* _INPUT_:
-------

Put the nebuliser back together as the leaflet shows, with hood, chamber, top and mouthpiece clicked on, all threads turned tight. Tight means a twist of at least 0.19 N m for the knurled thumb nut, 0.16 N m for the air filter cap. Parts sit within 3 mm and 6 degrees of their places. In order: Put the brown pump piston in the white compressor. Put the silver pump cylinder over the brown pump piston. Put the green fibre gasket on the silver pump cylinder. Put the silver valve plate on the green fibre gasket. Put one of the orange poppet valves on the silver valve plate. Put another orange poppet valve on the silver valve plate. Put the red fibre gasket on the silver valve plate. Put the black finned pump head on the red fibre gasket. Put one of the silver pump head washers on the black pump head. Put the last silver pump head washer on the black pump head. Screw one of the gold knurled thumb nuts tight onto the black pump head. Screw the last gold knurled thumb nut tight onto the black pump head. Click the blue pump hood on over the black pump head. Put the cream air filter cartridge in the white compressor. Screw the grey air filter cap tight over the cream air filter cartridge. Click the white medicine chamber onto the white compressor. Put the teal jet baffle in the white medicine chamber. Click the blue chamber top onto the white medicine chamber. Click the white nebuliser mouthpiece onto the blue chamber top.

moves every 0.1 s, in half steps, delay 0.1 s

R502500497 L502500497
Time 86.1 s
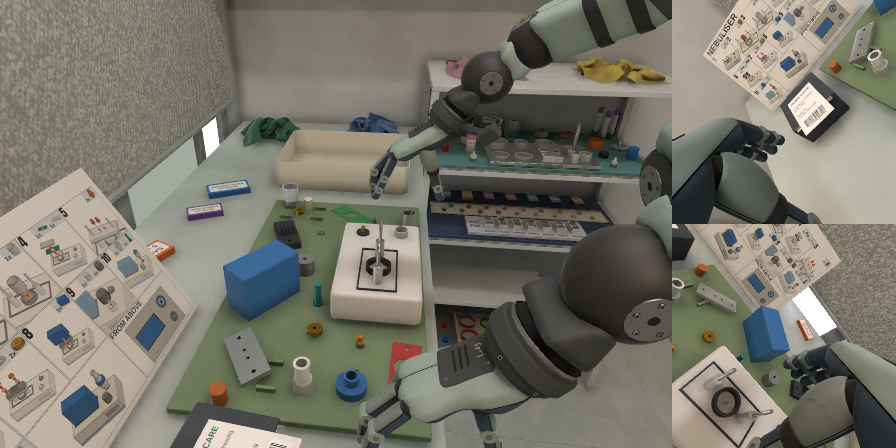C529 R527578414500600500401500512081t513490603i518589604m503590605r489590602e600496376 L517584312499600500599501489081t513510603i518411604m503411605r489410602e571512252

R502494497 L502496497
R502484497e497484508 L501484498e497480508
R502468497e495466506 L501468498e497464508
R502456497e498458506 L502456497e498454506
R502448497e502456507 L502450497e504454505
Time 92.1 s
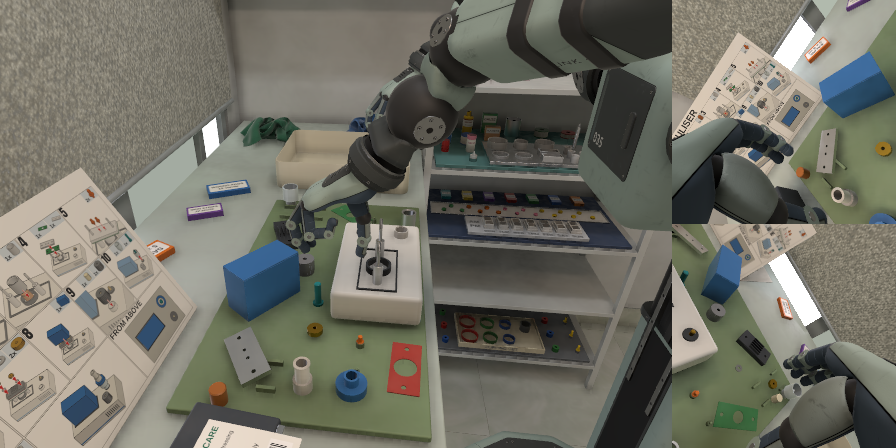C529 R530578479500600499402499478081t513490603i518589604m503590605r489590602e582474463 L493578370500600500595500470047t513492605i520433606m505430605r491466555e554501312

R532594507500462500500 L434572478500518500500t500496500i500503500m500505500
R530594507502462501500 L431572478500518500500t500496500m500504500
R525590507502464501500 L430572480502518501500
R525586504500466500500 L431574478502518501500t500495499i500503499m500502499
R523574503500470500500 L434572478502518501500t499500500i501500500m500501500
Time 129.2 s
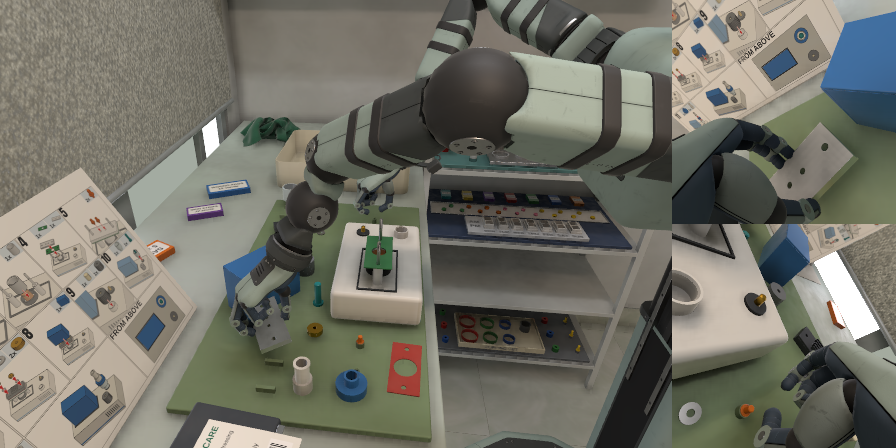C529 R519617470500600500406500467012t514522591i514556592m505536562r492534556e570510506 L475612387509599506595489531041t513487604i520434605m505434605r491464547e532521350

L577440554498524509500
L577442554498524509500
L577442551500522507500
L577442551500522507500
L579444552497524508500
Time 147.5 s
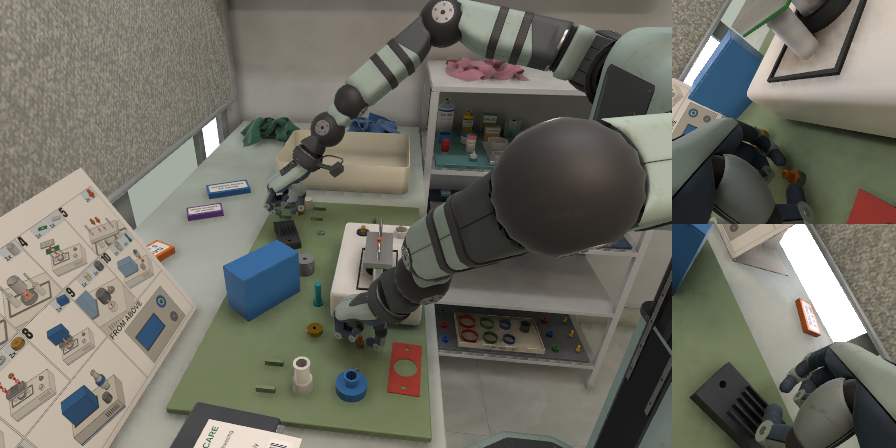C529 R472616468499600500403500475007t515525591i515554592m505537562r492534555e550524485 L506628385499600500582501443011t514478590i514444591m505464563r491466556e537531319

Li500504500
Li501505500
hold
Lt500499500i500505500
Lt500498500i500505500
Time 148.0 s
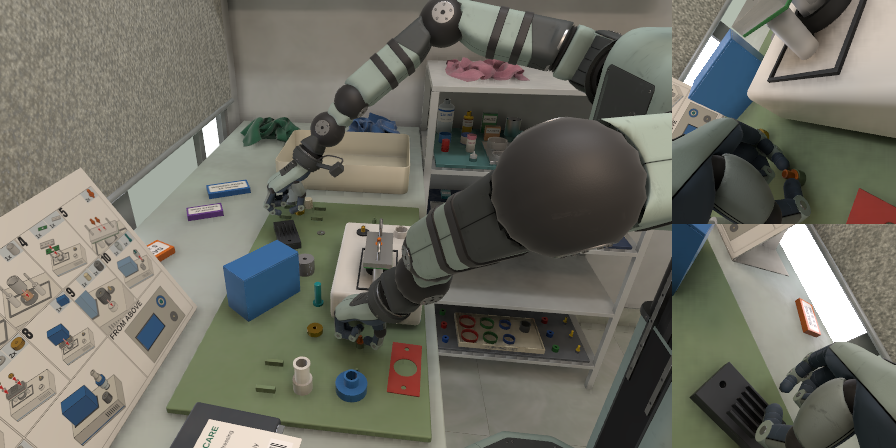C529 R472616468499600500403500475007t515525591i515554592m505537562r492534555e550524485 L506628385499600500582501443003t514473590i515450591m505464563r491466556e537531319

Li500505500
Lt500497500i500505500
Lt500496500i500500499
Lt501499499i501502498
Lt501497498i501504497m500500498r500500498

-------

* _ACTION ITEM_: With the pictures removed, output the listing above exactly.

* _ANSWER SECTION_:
Put the nebuliser back together as the leaflet shows, with hood, chamber, top and mouthpiece clicked on, all threads turned tight. Tight means a twist of at least 0.19 N m for the knurled thumb nut, 0.16 N m for the air filter cap. Parts sit within 3 mm and 6 degrees of their places. In order: Put the brown pump piston in the white compressor. Put the silver pump cylinder over the brown pump piston. Put the green fibre gasket on the silver pump cylinder. Put the silver valve plate on the green fibre gasket. Put one of the orange poppet valves on the silver valve plate. Put another orange poppet valve on the silver valve plate. Put the red fibre gasket on the silver valve plate. Put the black finned pump head on the red fibre gasket. Put one of the silver pump head washers on the black pump head. Put the last silver pump head washer on the black pump head. Screw one of the gold knurled thumb nuts tight onto the black pump head. Screw the last gold knurled thumb nut tight onto the black pump head. Click the blue pump hood on over the black pump head. Put the cream air filter cartridge in the white compressor. Screw the grey air filter cap tight over the cream air filter cartridge. Click the white medicine chamber onto the white compressor. Put the teal jet baffle in the white medicine chamber. Click the blue chamber top onto the white medicine chamber. Click the white nebuliser mouthpiece onto the blue chamber top.

moves every 0.1 s, in half steps, delay 0.1 s

R502500497 L502500497
Time 86.1 s
C529 R527578414500600500401500512081t513490603i518589604m503590605r489590602e600496376 L517584312499600500599501489081t513510603i518411604m503411605r489410602e571512252

R502494497 L502496497
R502484497e497484508 L501484498e497480508
R502468497e495466506 L501468498e497464508
R502456497e498458506 L502456497e498454506
R502448497e502456507 L502450497e504454505
Time 92.1 s
C529 R530578479500600499402499478081t513490603i518589604m503590605r489590602e582474463 L493578370500600500595500470047t513492605i520433606m505430605r491466555e554501312

R532594507500462500500 L434572478500518500500t500496500i500503500m500505500
R530594507502462501500 L431572478500518500500t500496500m500504500
R525590507502464501500 L430572480502518501500
R525586504500466500500 L431574478502518501500t500495499i500503499m500502499
R523574503500470500500 L434572478502518501500t499500500i501500500m500501500
Time 129.2 s
C529 R519617470500600500406500467012t514522591i514556592m505536562r492534556e570510506 L475612387509599506595489531041t513487604i520434605m505434605r491464547e532521350

L577440554498524509500
L577442554498524509500
L577442551500522507500
L577442551500522507500
L579444552497524508500
Time 147.5 s
C529 R472616468499600500403500475007t515525591i515554592m505537562r492534555e550524485 L506628385499600500582501443011t514478590i514444591m505464563r491466556e537531319

Li500504500
Li501505500
hold
Lt500499500i500505500
Lt500498500i500505500
Time 148.0 s
C529 R472616468499600500403500475007t515525591i515554592m505537562r492534555e550524485 L506628385499600500582501443003t514473590i515450591m505464563r491466556e537531319

Li500505500
Lt500497500i500505500
Lt500496500i500500499
Lt501499499i501502498
Lt501497498i501504497m500500498r500500498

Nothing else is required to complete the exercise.